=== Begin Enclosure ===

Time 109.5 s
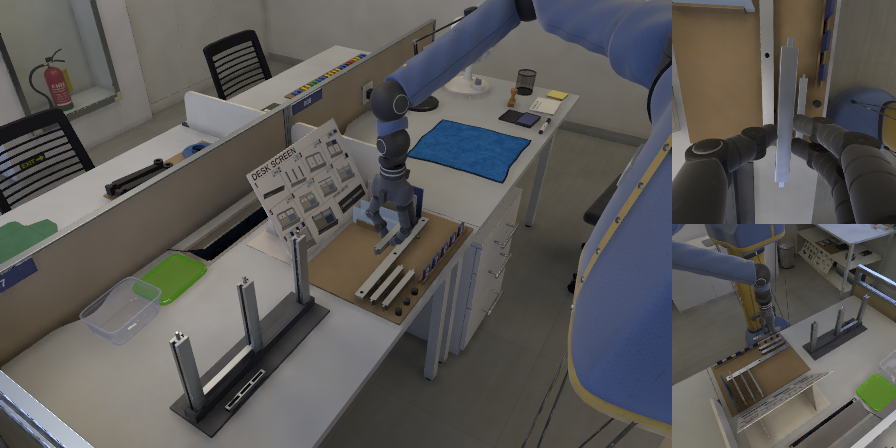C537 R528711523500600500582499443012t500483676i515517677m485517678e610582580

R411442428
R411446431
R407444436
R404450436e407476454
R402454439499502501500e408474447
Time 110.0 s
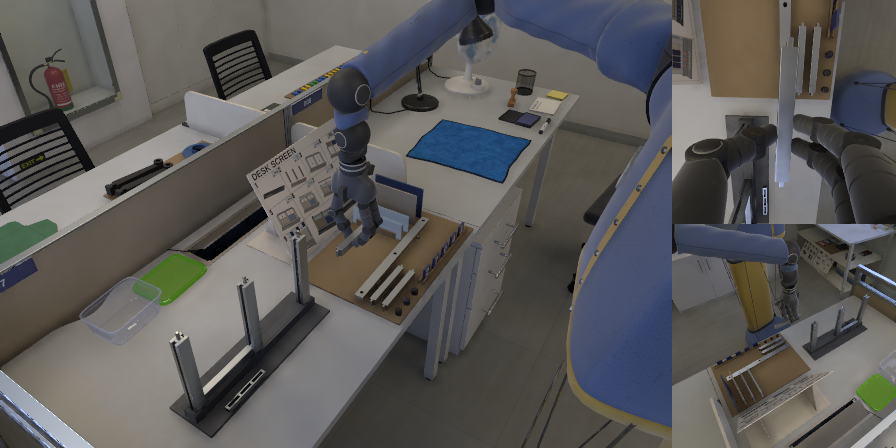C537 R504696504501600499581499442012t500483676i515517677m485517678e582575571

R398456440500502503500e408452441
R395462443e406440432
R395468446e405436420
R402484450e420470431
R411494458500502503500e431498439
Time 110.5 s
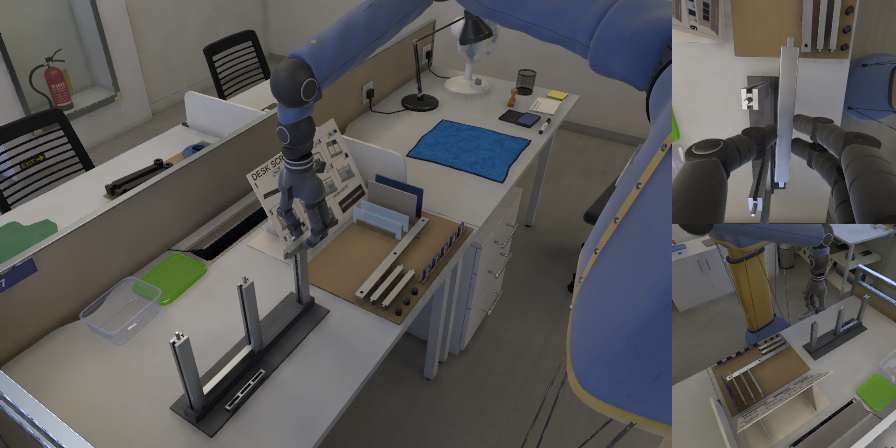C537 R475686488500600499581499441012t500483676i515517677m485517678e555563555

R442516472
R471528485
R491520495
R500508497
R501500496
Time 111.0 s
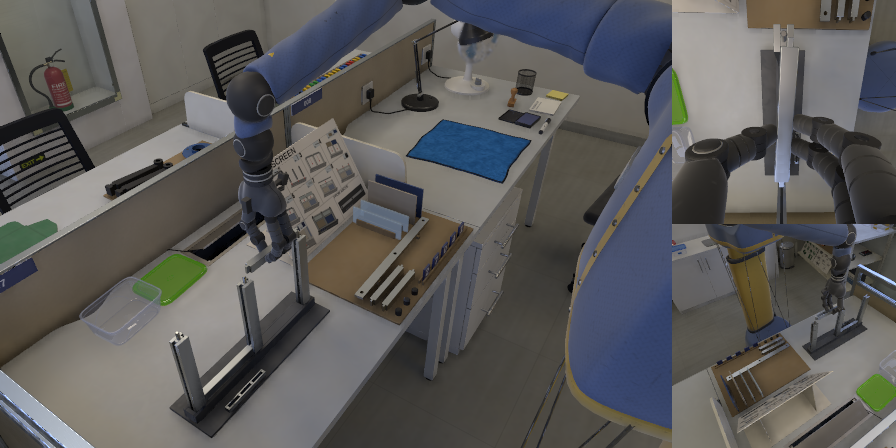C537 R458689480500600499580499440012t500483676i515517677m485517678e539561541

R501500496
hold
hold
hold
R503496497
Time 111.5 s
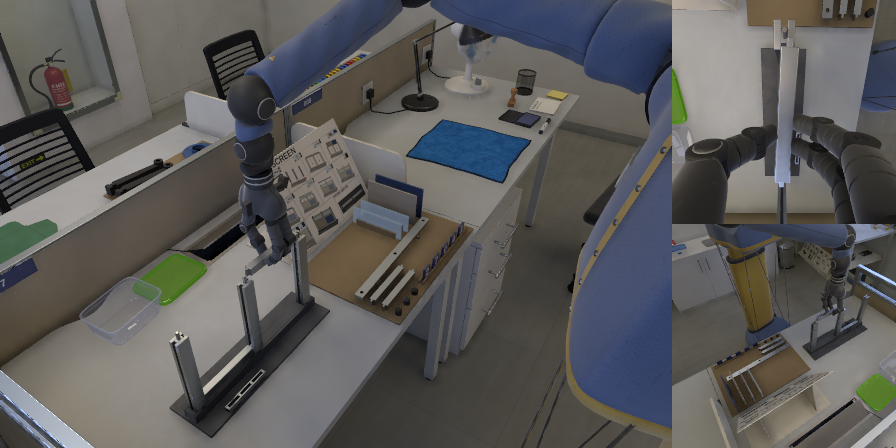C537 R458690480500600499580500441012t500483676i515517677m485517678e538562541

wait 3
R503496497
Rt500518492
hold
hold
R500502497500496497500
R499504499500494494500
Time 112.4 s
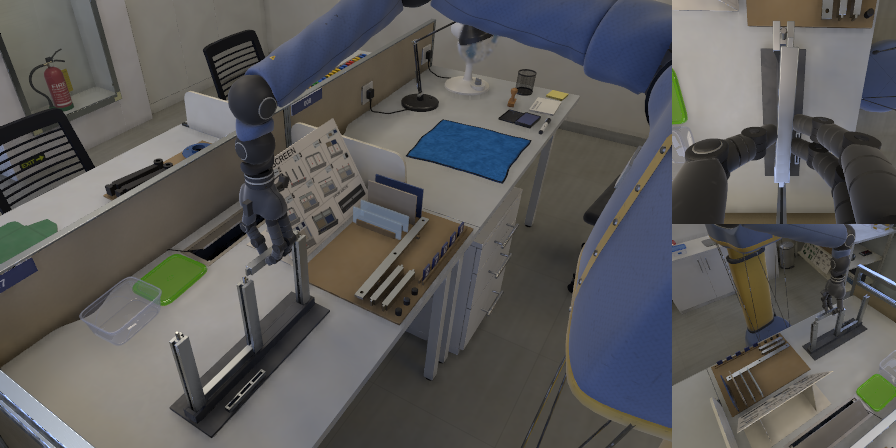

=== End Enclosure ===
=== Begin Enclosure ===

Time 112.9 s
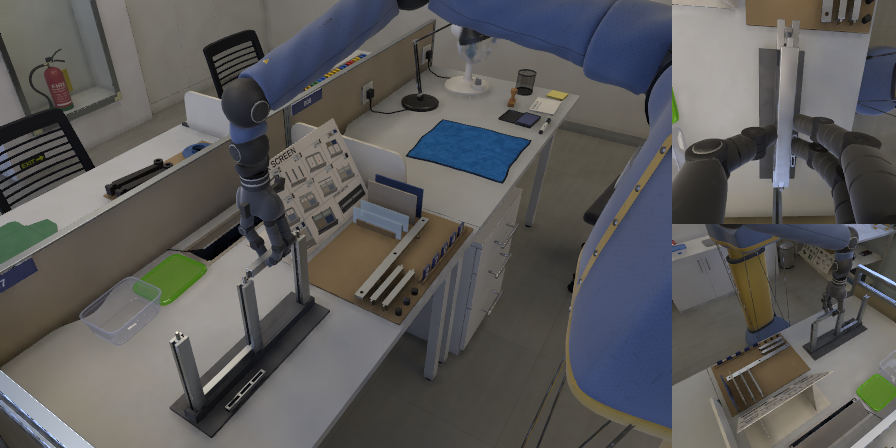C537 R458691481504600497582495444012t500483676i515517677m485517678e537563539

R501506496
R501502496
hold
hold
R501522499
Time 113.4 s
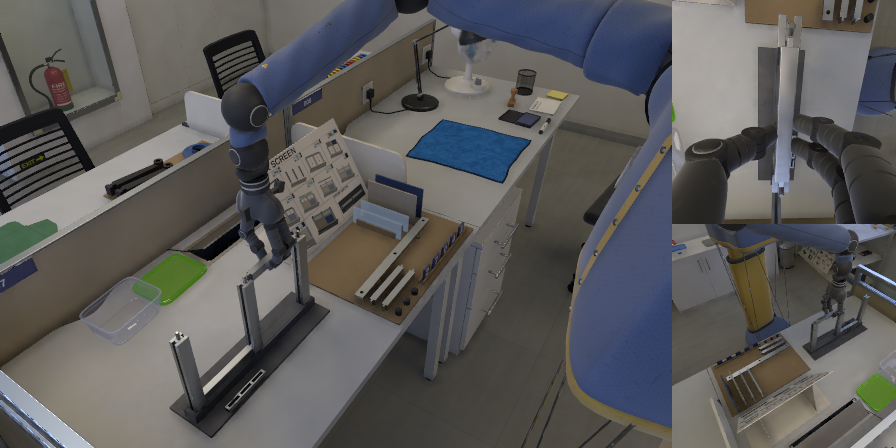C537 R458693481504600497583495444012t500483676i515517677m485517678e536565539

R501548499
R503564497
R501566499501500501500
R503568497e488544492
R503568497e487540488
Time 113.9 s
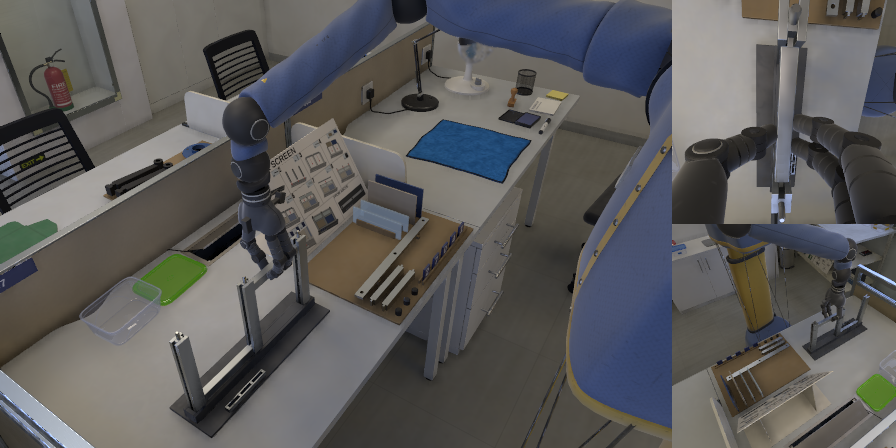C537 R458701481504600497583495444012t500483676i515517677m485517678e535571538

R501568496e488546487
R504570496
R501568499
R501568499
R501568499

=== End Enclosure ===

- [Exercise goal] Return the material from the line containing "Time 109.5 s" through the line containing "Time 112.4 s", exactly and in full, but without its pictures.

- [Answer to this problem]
Time 109.5 s
C537 R528711523500600500582499443012t500483676i515517677m485517678e610582580

R411442428
R411446431
R407444436
R404450436e407476454
R402454439499502501500e408474447
Time 110.0 s
C537 R504696504501600499581499442012t500483676i515517677m485517678e582575571

R398456440500502503500e408452441
R395462443e406440432
R395468446e405436420
R402484450e420470431
R411494458500502503500e431498439
Time 110.5 s
C537 R475686488500600499581499441012t500483676i515517677m485517678e555563555

R442516472
R471528485
R491520495
R500508497
R501500496
Time 111.0 s
C537 R458689480500600499580499440012t500483676i515517677m485517678e539561541

R501500496
hold
hold
hold
R503496497
Time 111.5 s
C537 R458690480500600499580500441012t500483676i515517677m485517678e538562541

wait 3
R503496497
Rt500518492
hold
hold
R500502497500496497500
R499504499500494494500
Time 112.4 s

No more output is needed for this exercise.